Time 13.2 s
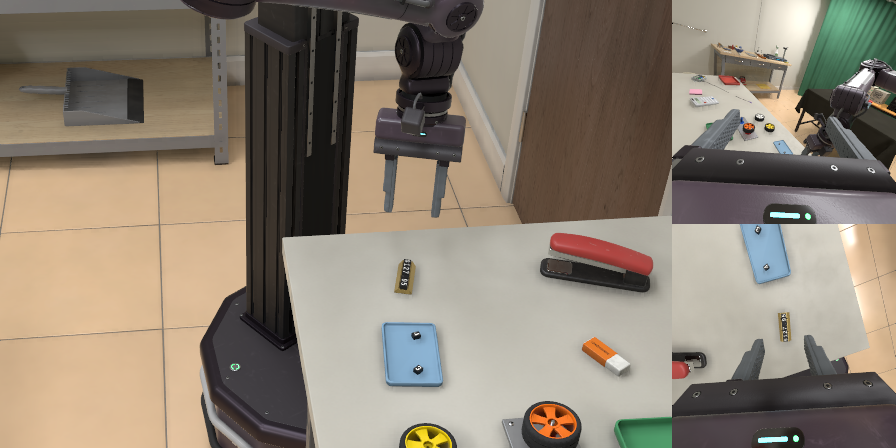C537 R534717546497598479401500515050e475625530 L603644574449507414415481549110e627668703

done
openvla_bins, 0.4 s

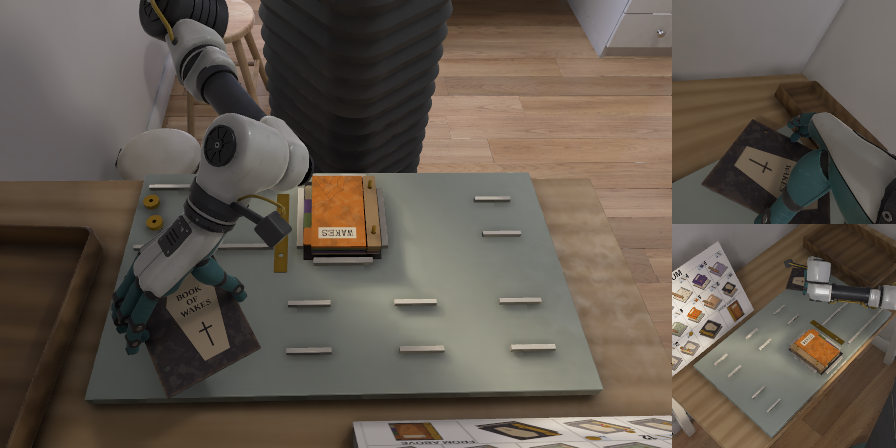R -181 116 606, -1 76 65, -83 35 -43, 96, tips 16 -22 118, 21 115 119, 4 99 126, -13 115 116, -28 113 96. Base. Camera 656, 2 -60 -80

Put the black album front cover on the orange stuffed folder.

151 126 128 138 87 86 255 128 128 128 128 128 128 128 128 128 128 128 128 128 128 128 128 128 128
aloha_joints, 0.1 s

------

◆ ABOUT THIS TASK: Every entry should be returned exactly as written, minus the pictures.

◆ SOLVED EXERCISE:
Time 13.2 s
C537 R534717546497598479401500515050e475625530 L603644574449507414415481549110e627668703

done
openvla_bins, 0.4 s

R -181 116 606, -1 76 65, -83 35 -43, 96, tips 16 -22 118, 21 115 119, 4 99 126, -13 115 116, -28 113 96. Base. Camera 656, 2 -60 -80

Put the black album front cover on the orange stuffed folder.

151 126 128 138 87 86 255 128 128 128 128 128 128 128 128 128 128 128 128 128 128 128 128 128 128
aloha_joints, 0.1 s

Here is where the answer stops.